The TADALAFIL BPH study program, spanning four randomized controlled trials (N=1,500+ pooled), found that tadalafil 5 mg daily reduced the IPSS by a mean of 3.8 points over 12 weeks compared with 1.7 points for placebo (P<0.001). [19] Uroflow rate and quality-of-life sub-scores also improved significantly. These data supported FDA's 2011 label expansion for BPH. [4]
A 2019 Cochrane systematic review of PDE5 inhibitors for LUTS associated with BPH (22 trials, N=4,894) concluded that PDE5 inhibitors produced clinically meaningful reductions in IPSS and IIEF scores, with an acceptable safety profile in men without nitrate use. [20] The reviewers noted that tadalafil 5 mg daily had the most strong evidence base among available PDE5 inhibitors for this indication.
The AUA 2021 guideline states: "Clinicians should offer PDE5 inhibitors to men with LUTS/BPH, with or without erectile dysfunction, because PDE5 inhibitors reduce symptom burden and improve quality of life." [9] That direct quotation from a named guideline document carries weight in a prior authorization letter.
Tadalafil's half-life of approximately 17.5 hours permits once-daily dosing, which distinguishes it mechanistically from sildenafil and vardenafil and supports the clinical rationale for choosing it over shorter-acting alternatives in a step therapy exception request. [3]
Cost Strategies When Coverage Is Denied
When Medicare Advantage denies tadalafil and appeals are exhausted or not pursued, cash-pay generic tadalafil remains the most practical alternative. GoodRx pricing for 30 tablets of tadalafil 5 mg ranges from $12 to $35 depending on pharmacy and zip code. [6] Using a discount card at the pharmacy means paying out of pocket, which means the cost does not count toward the Part D true-out-of-pocket (TrOOP) cap, but for a drug costing $15 to $30 per month this distinction rarely changes financial outcomes for most patients.
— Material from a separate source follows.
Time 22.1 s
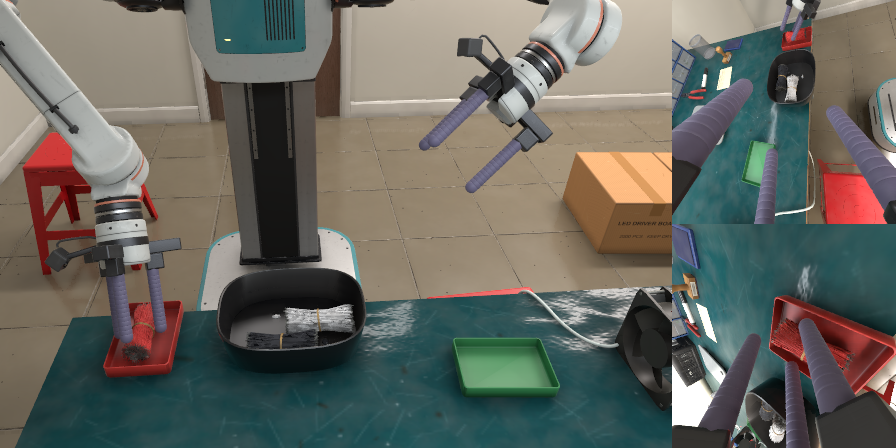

Manufacturer savings cards for brand Cialis are explicitly prohibited for use with any federal health insurance program, including Medicare Advantage. [21] Using the card while enrolled in Medicare Advantage is a federal compliance violation for both the patient and the pharmacy. This prohibition applies even if the plan has denied the claim.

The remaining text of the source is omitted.